Из всего сказанного ясно, что религиозное очищение души требует переустроения и обновления духовного акта. Если даже прежнее жизненное содержание осуждено и отвергнуто, а духовный акт сохраняет свое прежнее строение и свою прежнюю беспомощность, то душа неизбежно заселит себя столь же ничтожными и лишь "по-новому - пошлыми" содержаниями. Поэтому третья и притом основная задача религиозного катарсиса состоит в том, чтобы после осуждения прежней жизненаправленности (интенции) и прежних содержаний, - был обновлен в своем строении и укреплен в своей силе духовно-религиозный акт человека. Это есть уже задача положительного очищения, возможного только в непосредственном жизненном творчестве.
Трудность ее состоит в том, что духовный акт в его строении возникает обычно бессознательно и не сознается или почти не сознается его носителем; намеренное наблюдение дается здесь с трудом и лишь немногим людям; самый акт имеет свою инерцию и противится обновлению; внешние факторы, влиявшие на его формирование, кажутся непреодолимой силой (vis major), а внутренние факторы, слагавшие его, кажутся большинству людей "совершенно неисследимыми". Да и как возможно изменить по своему усмотрению климат, природу, устройство телесного организма с его наследственностью и болезненными склонностями, социальное окружение, воспитание, раз уже полученное и т.д.? Очевидно, надо перестраивать личный религиозный акт независимо от всего этого или даже вопреки всему этому. Надо найти путь к свободному духу для того, чтобы "детерминировать" силой его все те факторы, которые были доселе "детерминирующими": дух должен осилить груз прошлого и настоящего для того, чтобы открыть себе дорогу к новому будущему. Он должен оказаться сильнее всех этих сложившихся, закрепившихся и непокорных "механизмов" бессознательного и всякой волевой слабости; сильнее, чем жажда наслаждений и развлечений, чем экстенсивность внимания, чем душевные "травмы" детства и связанные с ними тяготения, слабости, отвращения и страхи. Ибо задача, которую ставил себе в истории религиозный катарсис, состояла в том, чтобы отвлечь личное бессознательное (его влечение, его приверженность, его любовь) от небожественного (ничтожно-пошлого) и прилепить его к божественному.

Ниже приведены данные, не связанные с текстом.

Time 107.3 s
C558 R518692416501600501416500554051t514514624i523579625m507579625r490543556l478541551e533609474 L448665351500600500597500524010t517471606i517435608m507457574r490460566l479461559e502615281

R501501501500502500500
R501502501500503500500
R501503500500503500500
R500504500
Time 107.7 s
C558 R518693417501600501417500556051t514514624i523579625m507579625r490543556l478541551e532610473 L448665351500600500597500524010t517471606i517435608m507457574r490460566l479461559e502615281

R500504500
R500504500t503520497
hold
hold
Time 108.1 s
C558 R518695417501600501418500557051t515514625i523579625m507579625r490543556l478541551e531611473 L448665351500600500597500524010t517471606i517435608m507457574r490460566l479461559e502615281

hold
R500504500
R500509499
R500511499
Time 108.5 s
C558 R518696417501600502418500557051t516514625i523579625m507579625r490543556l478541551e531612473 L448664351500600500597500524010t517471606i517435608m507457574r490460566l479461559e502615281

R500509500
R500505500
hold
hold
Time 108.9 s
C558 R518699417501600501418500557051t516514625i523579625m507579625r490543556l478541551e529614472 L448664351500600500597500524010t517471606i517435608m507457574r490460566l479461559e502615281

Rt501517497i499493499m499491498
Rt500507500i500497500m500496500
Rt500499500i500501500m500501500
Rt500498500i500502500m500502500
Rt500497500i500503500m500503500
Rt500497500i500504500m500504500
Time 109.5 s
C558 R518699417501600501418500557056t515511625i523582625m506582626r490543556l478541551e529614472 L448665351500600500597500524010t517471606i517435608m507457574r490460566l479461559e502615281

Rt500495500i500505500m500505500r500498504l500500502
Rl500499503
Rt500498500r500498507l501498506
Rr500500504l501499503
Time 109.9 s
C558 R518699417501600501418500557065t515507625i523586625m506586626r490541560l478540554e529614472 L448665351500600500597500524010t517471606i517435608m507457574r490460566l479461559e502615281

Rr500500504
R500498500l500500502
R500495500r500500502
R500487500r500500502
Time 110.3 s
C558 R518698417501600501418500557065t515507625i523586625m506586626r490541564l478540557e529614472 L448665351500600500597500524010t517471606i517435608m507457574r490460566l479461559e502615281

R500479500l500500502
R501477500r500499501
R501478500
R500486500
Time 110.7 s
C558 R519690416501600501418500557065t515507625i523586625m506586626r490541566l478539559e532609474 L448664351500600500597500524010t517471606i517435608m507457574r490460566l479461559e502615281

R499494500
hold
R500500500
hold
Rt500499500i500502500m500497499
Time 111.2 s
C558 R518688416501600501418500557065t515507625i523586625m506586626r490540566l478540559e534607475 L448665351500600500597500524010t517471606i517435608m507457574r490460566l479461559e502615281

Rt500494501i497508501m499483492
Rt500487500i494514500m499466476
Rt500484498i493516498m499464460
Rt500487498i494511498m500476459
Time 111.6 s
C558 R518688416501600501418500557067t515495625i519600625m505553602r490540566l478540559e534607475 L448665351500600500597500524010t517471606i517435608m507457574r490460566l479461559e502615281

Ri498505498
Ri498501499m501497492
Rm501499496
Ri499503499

А так как бессознательное чувствилище человека ущемлено от природы между его телом и его сознанием, то религиозный катарсис имел, по-видимому, два пути - от тела к бессознательному чувствилищу и от сознания в чувствующую глубину души.
Первый путь - более элементарный и примитивный: тело подвергается лишениям и мучениям ("аффицируется") для того, чтобы вызвать обновленные и обновляющие духовные состояния ("аффекты"). Этот путь был подсказан людям как бы самой природой: телесный недуг может потрясти всего человека, который отреагирует в бредовых сновидениях и кошмарах целые заряды дурных страстей и может встать с одра болезни с обновленной, очистившейся душой ("дядя Влас" у Некрасова); или же - долгое физическое страдание оторвет душу от внешних, плоско переживавшихся обыденных содержаний, и обратит внимание вовнутрь, где духовные созерцания дадут лучшее утешение и умудрят душу (Лукерья в рассказе Тургенева "Живые мощи"); или же, наконец - нежданное увечие до такой степени нарушит элементарное животное самодовольство человека и его влечение к тщеславно-пошлым наслаждениям, что он перенесет свое тщеславие и наслажденчество вовнутрь и попытается компенсировать себя религие-образной системой человековластия (Игнатий Лойола).